The key word here is education. If we arm healthcare professionals with the right skills and knowledge, we have a real chance to help 450,000+ Australians living with wounds, and to reduce the $6.6 billion cost to our health and aged care budgets every year.
What is the biggest misconception about chronic wounds?
One of the biggest misconceptions about chronic wounds is that they are minor issues that will heal on their own over time. Chronic wounds are much more complex and serious than commonly perceived.
Here are a few key misconceptions that I hear often:
Chronic wounds are just like regular cuts or wounds: Chronic wounds differ significantly from acute wounds, such as minor cuts or abrasions. Unlike acute wounds that typically heal within a predictable timeframe, chronic wounds fail to progress through the normal healing stages. They often persist for an extended period, leading to significant physical, emotional and financial burdens for patients.
Chronic wounds are the result of poor hygiene: While maintaining proper hygiene is essential for wound healing, chronic wounds can arise from various underlying factors, including vascular disease, diabetes, pressure ulcers, infections or other medical conditions. Poor circulation, impaired immune function and underlying health issues are often key contributors to chronic wounds.
Chronic wounds are solely the consequence of inadequate wound care: While appropriate wound care is crucial, chronic wounds are often complex and multifactorial in nature. They may require comprehensive treatment plans set by wound specialists that address underlying conditions, manage infection, improve blood flow, relieve pressure and promote healing through advanced wound care techniques.

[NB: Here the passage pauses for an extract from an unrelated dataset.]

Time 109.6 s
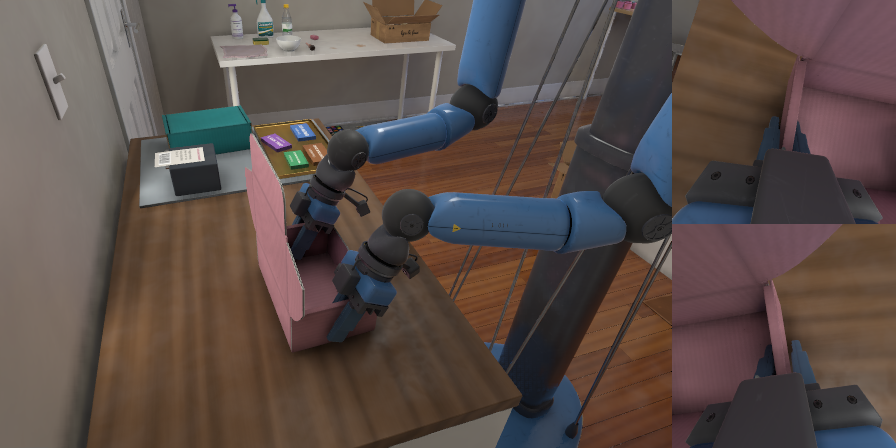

Chronic wounds are not a significant healthcare issue: Chronic wounds impose a substantial burden on individuals, families and healthcare systems. They can lead to prolonged hospital stays, increased healthcare costs, reduced productivity and diminished quality of life. Estimates suggest that chronic wounds affect millions of people worldwide, making them a significant public health concern. Often the skin – the largest organ on the body – is just not taken seriously enough!
What more can be done from a government/policy perspective to improve care for Australians managing chronic wounds?
It’s such a big area that there is a lot of work that could be done. The Wound Consumables Scheme announced by the Government in this year’s budget is a really important step in the right direction. Wounds Australia is committed to seeing a national wound care framework implemented that focuses on prevention, early detection and effective management and ultimately healing of wounds.
Ensuring the framework delivers greater integration of wound care into primary healthcare, encourages and facilitates a multidisciplinary approach, enhances education and training for healthcare professionals, delivers broader consumer access to wound care clinics and specialist services, funds more research, and increases consumer support programs is Wounds Australia’s ultimate goal.
Why should students or early career nurses consider a career as a wound nurse?
Choosing to become a wound nurse offers students and early career nurses the opportunity to develop specialised expertise in wound assessment, management and treatment.
Wounds are a growing problem in Australia, so professionals with advanced skills in this area can expect significant job opportunities and career growth. By providing specialised care, wound nurses can make a positive impact on patients’ lives, improving their overall wellbeing and contributing to their healing journey.
Collaboration with interdisciplinary teams, continual learning and innovation, varied work settings and the satisfaction of positively impacting patients’ lives make wound nursing such a rewarding and fulfilling job.